Simultaneamente, evidencia-se na produção novíssima
a significativa reavaliação de um certo sentimento que
informou o engajamento político e cultural pré-68. Instala-se
a ênfase na importância das questões relativas à
prática cotidiana, à dúvida e à descrença
nos programas, no alcance do projeto revolucionário na arte e,
por extensão, nas formas da militância política
tal como foram encaminhadas pela geração anterior. Inventam
saídas, criam alternativas. À revelia das Academias, a
literatura se impõe e se alastra de maneira surpreendente, numa
hora em que o debate político e cultural, a muito custo, conseguia
abrir brechas apenas nos chamados circuitos alternativos. Nesse sentido,
pode-se afirmar que, hoje, a imprensa nanica seja a grande fonte de
pesquisa para a história da cultura nos anos 70. Espaços
como o Parque Lage - gestão Rubem Gerschman - fazem parte dessa
história. História da maior importância e ainda
não analisada suficientemente; que só agora começava
a ser compilada de modo sistemático no excelente trabalho do
centro de Cultura Alternativa sob a coordenação de Maria
Amélia Mello.
Confesso que é com uma forte sensação de estranheza
que me vejo aqui tratando a produção marginal como uma
história de certa forma distante. Onde estão, hoje, os
marginais? Não me refiro aos poetas. Para lembrar apenas o grupo
Nuvem Cigana, com o qual trabalhei mais diretamente, é possível
responder: Charles, Chacal, Ronaldo e Bernardo continuam produzindo
intensamente, seus trabalhos cresceram em tamanho, forma e substância;
são poetas. Chico Alvim, Cacaso, Eudoro Augusto, Afonso Henrique,
Luiz Olavo Fontes e Pedro Lage (que, ainda que sempre tivessem manifestado
uma dicção própria frente à produção
marginal, sem dúvida participaram desse debate) preparam uma
supercoleção a ser lançada em breve, o que será
para a literatura um acontecimento da maior importância. Por outro
lado, na área jovem, a poesia independente prolifera. Seu traço
prinicpal: a produção em grupo. São os poetas de
comunidade, de associações de bairro, de organizações,
de periferia. Seu objetivo mais explícito: uma poesia popular,
para ser lida e ouvida. O tipo de publicação mais recorrente:
antologias. Trajetória semelhante vem conhecendo a imprensa alternativa
hoje,basicamente associada a organizações e Partidos.

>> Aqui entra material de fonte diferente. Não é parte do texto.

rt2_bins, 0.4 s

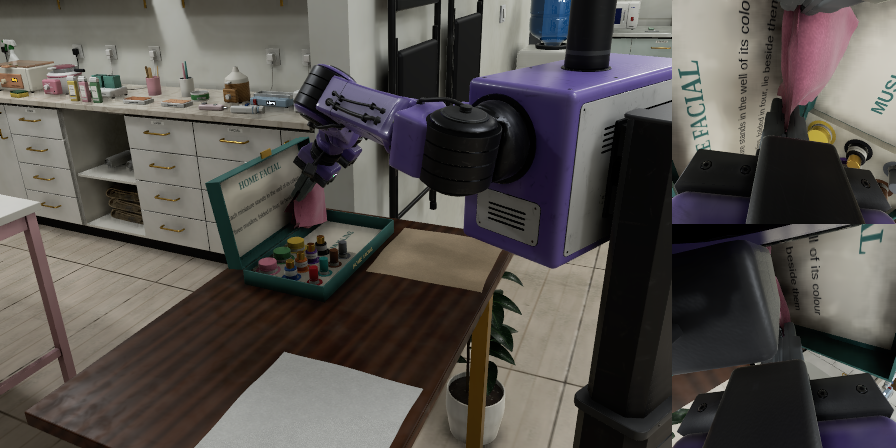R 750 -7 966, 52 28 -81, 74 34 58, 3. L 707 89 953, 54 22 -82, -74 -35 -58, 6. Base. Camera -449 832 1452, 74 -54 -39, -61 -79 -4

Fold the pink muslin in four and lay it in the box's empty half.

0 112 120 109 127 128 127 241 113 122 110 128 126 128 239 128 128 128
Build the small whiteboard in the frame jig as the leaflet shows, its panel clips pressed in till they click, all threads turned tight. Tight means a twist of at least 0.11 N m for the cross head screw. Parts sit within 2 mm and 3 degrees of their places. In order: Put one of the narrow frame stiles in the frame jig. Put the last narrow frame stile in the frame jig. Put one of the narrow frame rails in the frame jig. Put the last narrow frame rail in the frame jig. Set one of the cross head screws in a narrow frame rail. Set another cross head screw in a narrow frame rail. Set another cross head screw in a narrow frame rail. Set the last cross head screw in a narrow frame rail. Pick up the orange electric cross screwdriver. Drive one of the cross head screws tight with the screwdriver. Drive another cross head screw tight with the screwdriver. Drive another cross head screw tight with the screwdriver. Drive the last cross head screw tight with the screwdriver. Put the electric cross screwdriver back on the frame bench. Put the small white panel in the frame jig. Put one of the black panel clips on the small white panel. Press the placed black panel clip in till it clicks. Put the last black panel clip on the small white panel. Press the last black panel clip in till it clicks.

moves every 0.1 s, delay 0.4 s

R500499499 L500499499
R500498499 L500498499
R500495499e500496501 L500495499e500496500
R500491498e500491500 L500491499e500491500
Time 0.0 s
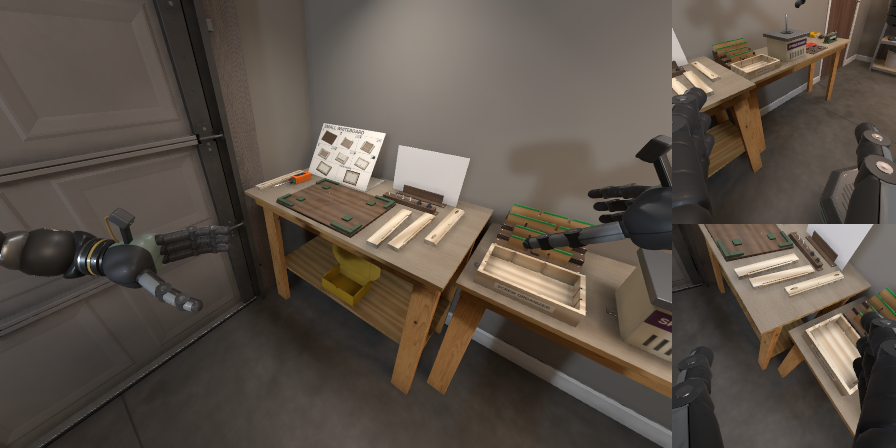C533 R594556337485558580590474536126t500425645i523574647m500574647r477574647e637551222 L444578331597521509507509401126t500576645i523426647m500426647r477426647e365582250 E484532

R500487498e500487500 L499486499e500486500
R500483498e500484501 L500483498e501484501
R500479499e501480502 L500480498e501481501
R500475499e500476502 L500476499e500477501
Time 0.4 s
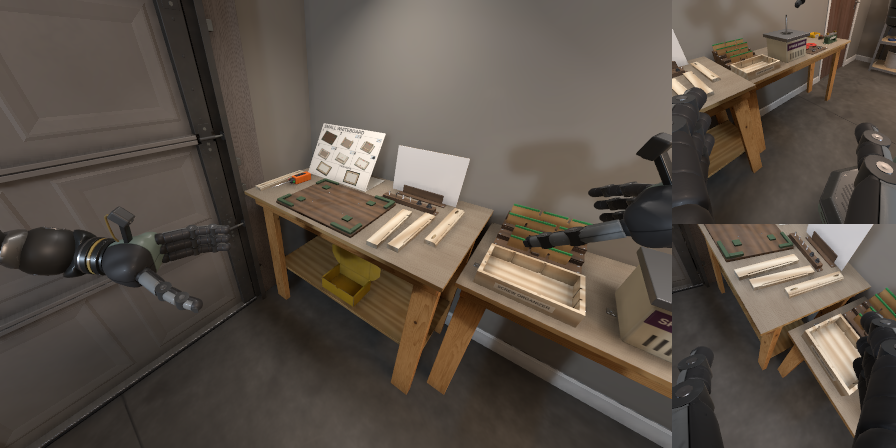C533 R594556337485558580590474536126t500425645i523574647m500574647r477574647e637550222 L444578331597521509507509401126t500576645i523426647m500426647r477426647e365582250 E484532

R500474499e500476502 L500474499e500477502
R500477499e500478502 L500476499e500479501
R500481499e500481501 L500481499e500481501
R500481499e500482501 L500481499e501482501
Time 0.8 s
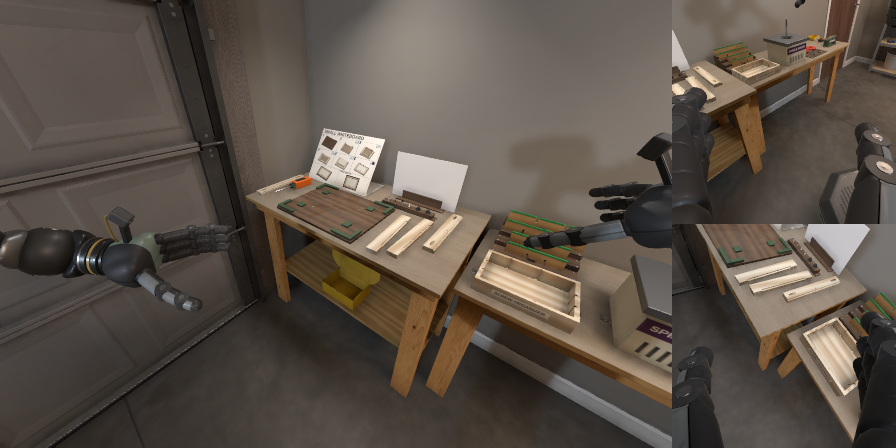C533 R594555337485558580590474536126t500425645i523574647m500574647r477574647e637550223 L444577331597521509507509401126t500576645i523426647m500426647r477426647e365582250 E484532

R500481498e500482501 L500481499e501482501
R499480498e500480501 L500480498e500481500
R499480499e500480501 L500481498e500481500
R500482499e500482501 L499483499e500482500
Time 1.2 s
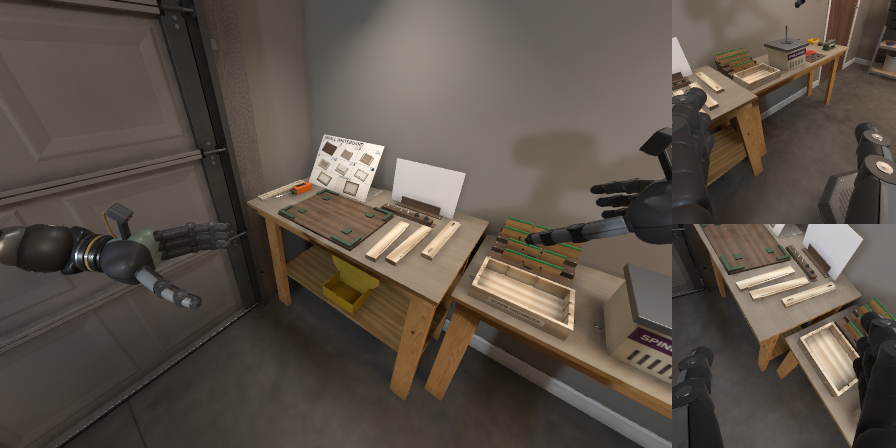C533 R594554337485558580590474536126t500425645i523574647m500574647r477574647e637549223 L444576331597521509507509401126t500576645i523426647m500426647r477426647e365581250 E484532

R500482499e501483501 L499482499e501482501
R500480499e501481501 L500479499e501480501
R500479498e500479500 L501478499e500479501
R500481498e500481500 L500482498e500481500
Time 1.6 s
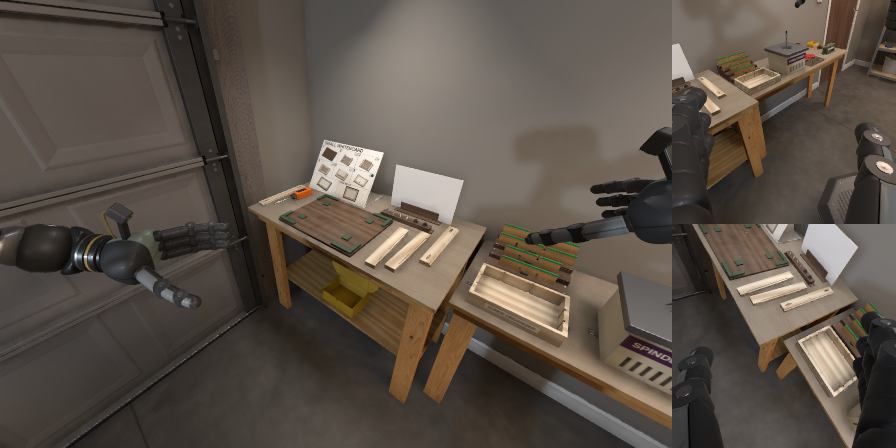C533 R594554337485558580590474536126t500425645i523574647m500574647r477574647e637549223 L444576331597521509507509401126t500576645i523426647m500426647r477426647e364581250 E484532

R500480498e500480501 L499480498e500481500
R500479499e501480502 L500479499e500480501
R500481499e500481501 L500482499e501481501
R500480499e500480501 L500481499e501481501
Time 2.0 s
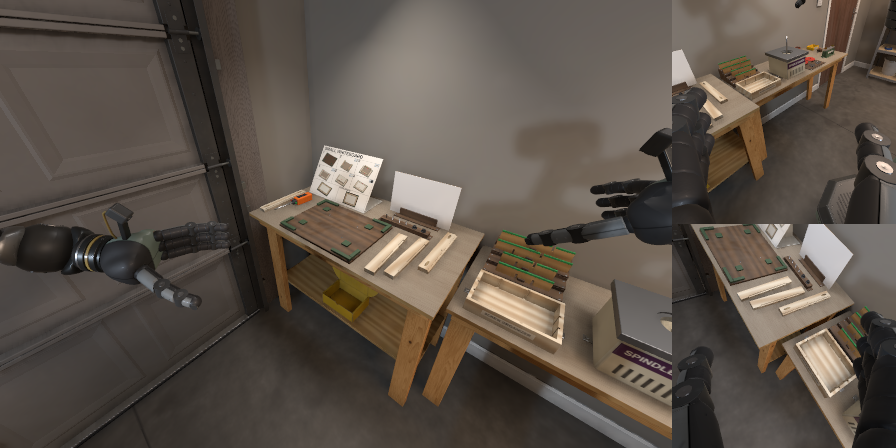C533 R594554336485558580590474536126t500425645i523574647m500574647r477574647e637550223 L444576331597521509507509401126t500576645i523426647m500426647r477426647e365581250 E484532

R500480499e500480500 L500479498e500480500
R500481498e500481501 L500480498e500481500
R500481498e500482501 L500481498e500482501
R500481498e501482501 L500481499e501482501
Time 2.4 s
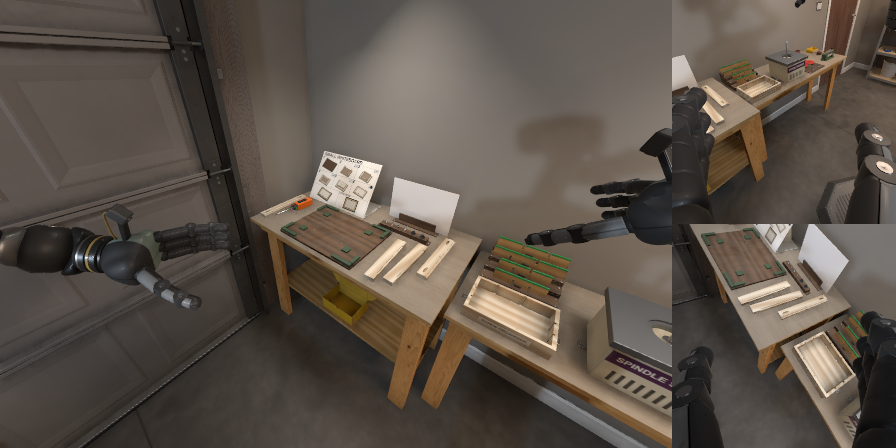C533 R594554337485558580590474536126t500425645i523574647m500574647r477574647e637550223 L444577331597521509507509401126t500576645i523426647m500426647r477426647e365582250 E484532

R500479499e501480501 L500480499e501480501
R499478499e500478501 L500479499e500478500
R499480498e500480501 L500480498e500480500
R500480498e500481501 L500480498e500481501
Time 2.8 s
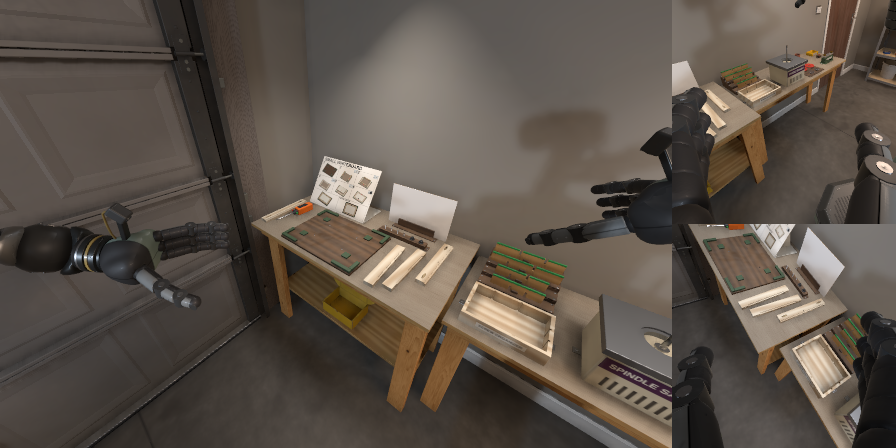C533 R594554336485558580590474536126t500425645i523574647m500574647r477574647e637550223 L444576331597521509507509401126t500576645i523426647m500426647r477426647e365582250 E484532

Tanto a poesia independente quanto a pequena imprensa de agora evidenciam
um projeto distinto das artimanhas e propostas originais da poesia marginal.
'Nunca se perguntou tanto quanto agora sobre o papel e a função
do intelectual no Brasil dos nossos dias'
Onde teria ficado o poemão que Cacaso identificava há
um tempo atrás? Não creio que tenha simplesmente se evaporado
no verão quente da Abertura. A vitalidade dos temas que trouxe
para o centro das discussões sobre arte e cultura denuncia no
mínimo como ingenuidade a hipótese de que esse poemão
se tenha dissolvido como um modismo passageiro. A crítica social
mais ligada ao cotidiano e à individualidade foi, inegavelmente,
um avanço em termos do debate cultural e político, além
de responder, com eficácia, ao sentimento generalizado de falência
e de fracasso que os 70 conheceram. Dificilmente um próximo passo
poderá ignorar a quantidade de aquisições e experiências
dessa geração. Ao mesmo tempo, parece que esse próximo
passo torna-se urgente. Particularmente a partir de 1978, com as alterações
político institucionais promovidas pelo projeto de abertura,
torna-se sensível a redefinição de espaços
e papéis no interior da produção cultural. A retomada
do discurso político direto na imprensa, a reorganização
das entidades sindicais e estudantis, os movimentos de massa, a novidade
das associações de bairro mobilizam os debates e retiram
da literatura e da produção cultural em geral o privilégio
de ter sido, por um bom tempo, o espaço por excelência
da discussão sobre a realidade e o momento brasileiro. Em toda
parte, a necessidade de formas mais explícitas de politização
dos temas que há pouco eram, a muito custo, captados em entrelinhas.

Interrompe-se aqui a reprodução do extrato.